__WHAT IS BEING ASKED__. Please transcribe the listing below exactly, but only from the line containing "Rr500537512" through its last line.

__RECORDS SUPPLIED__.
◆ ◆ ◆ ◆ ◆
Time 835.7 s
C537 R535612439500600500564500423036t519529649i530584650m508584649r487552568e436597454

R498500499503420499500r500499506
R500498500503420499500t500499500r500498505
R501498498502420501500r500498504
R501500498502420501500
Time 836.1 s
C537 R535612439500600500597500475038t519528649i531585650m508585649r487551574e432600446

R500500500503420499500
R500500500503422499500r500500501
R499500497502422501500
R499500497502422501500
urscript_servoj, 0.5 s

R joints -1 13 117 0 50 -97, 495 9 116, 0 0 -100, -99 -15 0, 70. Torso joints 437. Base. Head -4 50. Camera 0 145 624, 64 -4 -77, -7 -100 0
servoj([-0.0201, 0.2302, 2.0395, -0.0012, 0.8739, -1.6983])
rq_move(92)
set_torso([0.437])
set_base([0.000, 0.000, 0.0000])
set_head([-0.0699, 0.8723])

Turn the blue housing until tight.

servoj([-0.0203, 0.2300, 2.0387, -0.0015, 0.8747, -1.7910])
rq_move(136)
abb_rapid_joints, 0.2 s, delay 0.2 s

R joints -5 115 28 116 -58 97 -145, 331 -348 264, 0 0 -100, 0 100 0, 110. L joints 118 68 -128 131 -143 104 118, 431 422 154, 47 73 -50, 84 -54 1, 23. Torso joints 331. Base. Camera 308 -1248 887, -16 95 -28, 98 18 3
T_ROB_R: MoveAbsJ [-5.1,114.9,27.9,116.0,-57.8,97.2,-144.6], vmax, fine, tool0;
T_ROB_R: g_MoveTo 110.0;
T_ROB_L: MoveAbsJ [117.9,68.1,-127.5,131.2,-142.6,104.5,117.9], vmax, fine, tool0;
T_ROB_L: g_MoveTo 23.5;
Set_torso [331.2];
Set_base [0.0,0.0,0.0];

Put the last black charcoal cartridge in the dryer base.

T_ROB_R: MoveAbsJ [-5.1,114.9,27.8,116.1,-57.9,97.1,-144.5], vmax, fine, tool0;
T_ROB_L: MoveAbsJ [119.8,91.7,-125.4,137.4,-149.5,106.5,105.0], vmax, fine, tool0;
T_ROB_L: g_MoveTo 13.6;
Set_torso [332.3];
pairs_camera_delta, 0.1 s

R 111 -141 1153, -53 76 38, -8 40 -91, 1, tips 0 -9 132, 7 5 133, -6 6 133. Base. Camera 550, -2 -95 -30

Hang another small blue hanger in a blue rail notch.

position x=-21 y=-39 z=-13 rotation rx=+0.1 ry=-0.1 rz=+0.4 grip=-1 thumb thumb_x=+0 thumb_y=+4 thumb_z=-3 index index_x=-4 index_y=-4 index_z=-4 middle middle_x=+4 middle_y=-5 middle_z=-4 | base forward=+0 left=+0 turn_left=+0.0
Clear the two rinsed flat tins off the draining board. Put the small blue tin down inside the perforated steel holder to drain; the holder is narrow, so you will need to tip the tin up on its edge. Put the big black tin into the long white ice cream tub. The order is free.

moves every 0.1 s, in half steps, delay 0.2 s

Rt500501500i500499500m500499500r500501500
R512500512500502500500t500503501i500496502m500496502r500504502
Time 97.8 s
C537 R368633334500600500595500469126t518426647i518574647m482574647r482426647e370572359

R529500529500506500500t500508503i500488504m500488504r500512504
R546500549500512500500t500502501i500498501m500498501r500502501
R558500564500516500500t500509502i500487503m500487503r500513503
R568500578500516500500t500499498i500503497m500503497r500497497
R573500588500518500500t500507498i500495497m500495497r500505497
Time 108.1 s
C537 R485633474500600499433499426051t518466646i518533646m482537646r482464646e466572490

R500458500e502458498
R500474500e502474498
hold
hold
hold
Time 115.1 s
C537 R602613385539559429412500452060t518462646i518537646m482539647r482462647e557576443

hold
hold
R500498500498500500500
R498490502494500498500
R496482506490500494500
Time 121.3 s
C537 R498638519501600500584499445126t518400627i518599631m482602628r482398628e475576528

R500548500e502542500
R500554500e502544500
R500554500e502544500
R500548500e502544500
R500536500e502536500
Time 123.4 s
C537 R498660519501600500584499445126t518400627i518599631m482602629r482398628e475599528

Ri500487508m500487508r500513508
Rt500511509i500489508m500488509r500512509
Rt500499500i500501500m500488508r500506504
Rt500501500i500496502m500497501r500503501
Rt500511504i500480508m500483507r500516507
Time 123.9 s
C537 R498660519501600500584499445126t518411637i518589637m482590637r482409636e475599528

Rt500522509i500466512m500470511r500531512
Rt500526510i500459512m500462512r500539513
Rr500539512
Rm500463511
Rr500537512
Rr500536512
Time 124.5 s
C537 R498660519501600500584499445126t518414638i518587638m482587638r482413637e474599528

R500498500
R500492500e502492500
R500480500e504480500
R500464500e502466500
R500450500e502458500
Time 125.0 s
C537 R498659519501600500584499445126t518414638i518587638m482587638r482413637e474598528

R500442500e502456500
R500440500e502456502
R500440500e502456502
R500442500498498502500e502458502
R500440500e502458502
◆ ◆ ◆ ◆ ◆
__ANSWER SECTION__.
Rr500537512
Rr500536512
Time 124.5 s
C537 R498660519501600500584499445126t518414638i518587638m482587638r482413637e474599528

R500498500
R500492500e502492500
R500480500e504480500
R500464500e502466500
R500450500e502458500
Time 125.0 s
C537 R498659519501600500584499445126t518414638i518587638m482587638r482413637e474598528

R500442500e502456500
R500440500e502456502
R500440500e502456502
R500442500498498502500e502458502
R500440500e502458502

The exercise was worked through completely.